Marmara Denizi’nde, 9 Ekim 2023 tarihinde saat 15:37 civarında meydana gelen 3 büyüklüğündeki deprem, bölgedeki sakinleri endişelendirdi. Depremin merkez üssü olarak belirlenen yer, Türkiye'nin nüfus açısından yoğun olan bölgelerinden birine oldukça yakın bir konumdadır. Herkesin aklındaki bu sorunun yanıtı ise, depremlerin Türkiye'nin coğrafyasında ne denli yaygın olduğu ve gelecekteki olası riskler hakkında bilgilendirme gerekliliğidir.
Boğaziçi Üniversitesi Kandilli Rasathanesi'nde yapılan incelemelere göre, Marmara Denizi’ndeki depremin derinliği 10 kilometre olarak ölçülmüştür. İlk anlarda halk arasında panic ve belirsizlik hissedilirken, resmi makamlardan yapılan açıklamalar, herhangi bir can veya mal kaybı olmadığını bildirdi. Özellikle İstanbul’un Anadolu yakasında hissedilen bu deprem, büyük bir kitle tarafından duyuldu ve sosyal medya platformlarında kısa sürede yayıldı. Bu durum, bölgedeki güncel depremlere karşı duyulan endişeyi bir kez daha ön plana çıkardı.

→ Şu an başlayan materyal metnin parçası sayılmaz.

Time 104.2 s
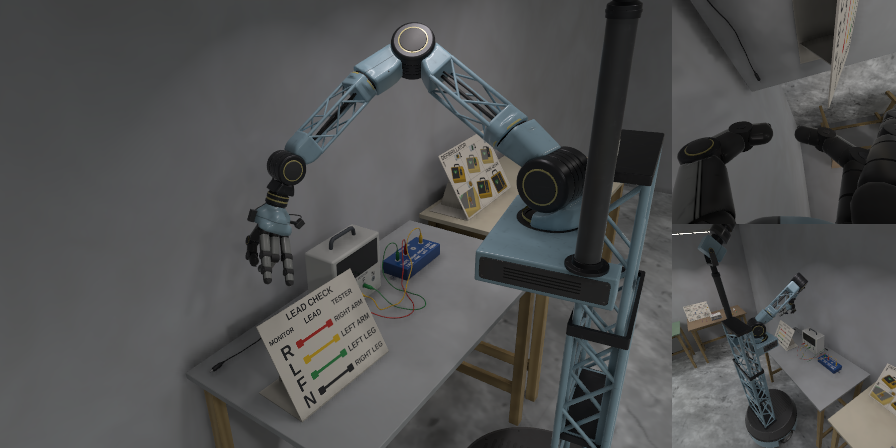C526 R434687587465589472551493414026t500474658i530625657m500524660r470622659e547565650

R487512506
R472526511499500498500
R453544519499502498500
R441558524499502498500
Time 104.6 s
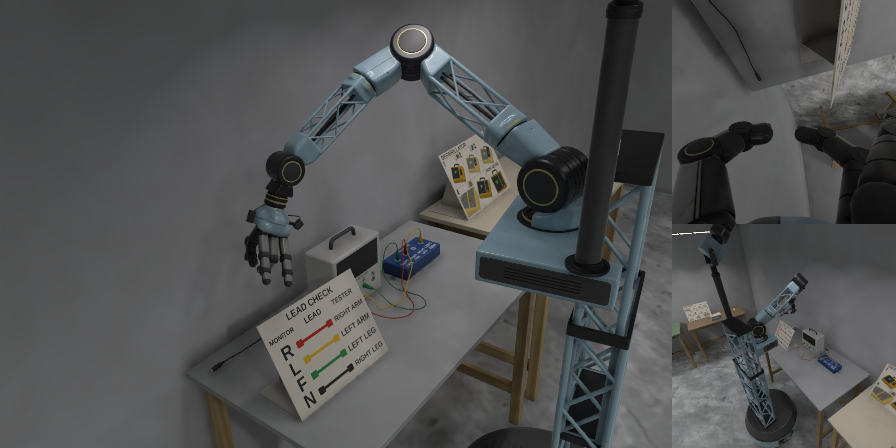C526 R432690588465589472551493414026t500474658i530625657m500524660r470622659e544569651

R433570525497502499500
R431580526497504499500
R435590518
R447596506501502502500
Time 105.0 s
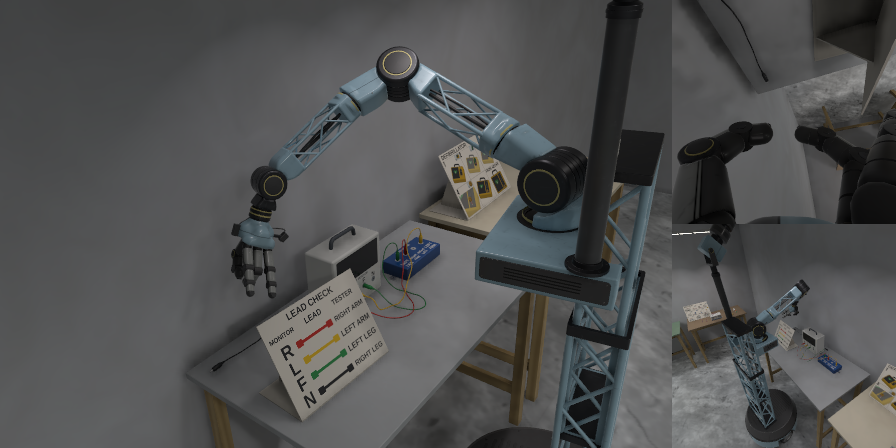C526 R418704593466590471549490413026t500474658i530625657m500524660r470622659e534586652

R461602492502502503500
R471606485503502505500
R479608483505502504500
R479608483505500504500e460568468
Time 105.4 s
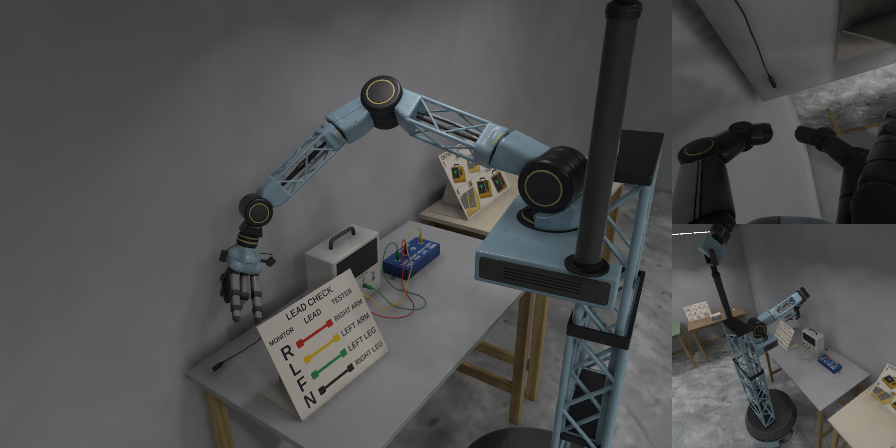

Marmara Denizi, Türkiye'nin en riskli deprem bölgelerinden biri olarak kabul edilmektedir. Uzmanlar, bu bölgedeki depremlerin büyük çoğunluğunun, Kuzey Anadolu Fay Hattı gibi aktif fay hatlarının varlığından kaynaklandığını belirtmektedir. Geçmişte yaşanan büyük depremler, 1999 İzmit depremi gibi, birçok insanın hayatını etkileyen felaketlere yol açmıştır. Bu nedenle, her deprem sonrası hazırlıkların gözden geçirilmesi, yapıların güvenlik standartlarına uygunluğunun denetlenmesi kritik öneme sahiptir.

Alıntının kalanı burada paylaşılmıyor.